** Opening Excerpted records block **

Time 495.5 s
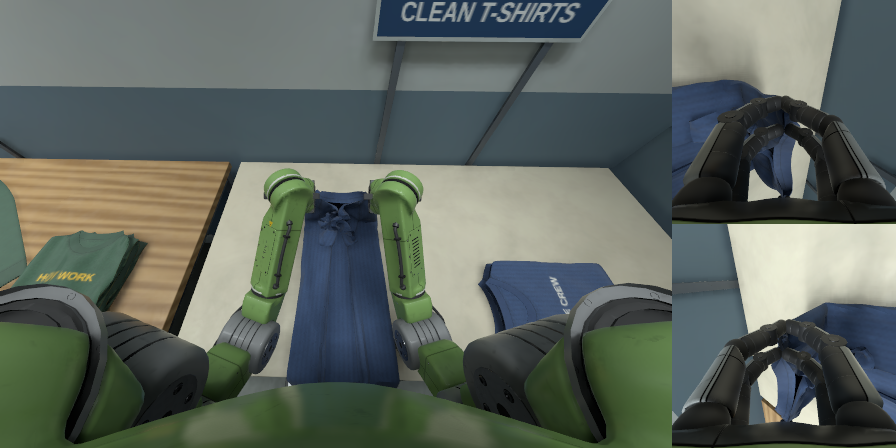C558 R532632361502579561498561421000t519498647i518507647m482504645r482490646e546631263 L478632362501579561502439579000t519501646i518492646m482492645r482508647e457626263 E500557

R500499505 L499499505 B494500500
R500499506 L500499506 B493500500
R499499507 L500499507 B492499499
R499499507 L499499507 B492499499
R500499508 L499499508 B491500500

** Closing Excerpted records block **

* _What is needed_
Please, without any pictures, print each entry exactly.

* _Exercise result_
Time 495.5 s
C558 R532632361502579561498561421000t519498647i518507647m482504645r482490646e546631263 L478632362501579561502439579000t519501646i518492646m482492645r482508647e457626263 E500557

R500499505 L499499505 B494500500
R500499506 L500499506 B493500500
R499499507 L500499507 B492499499
R499499507 L499499507 B492499499
R500499508 L499499508 B491500500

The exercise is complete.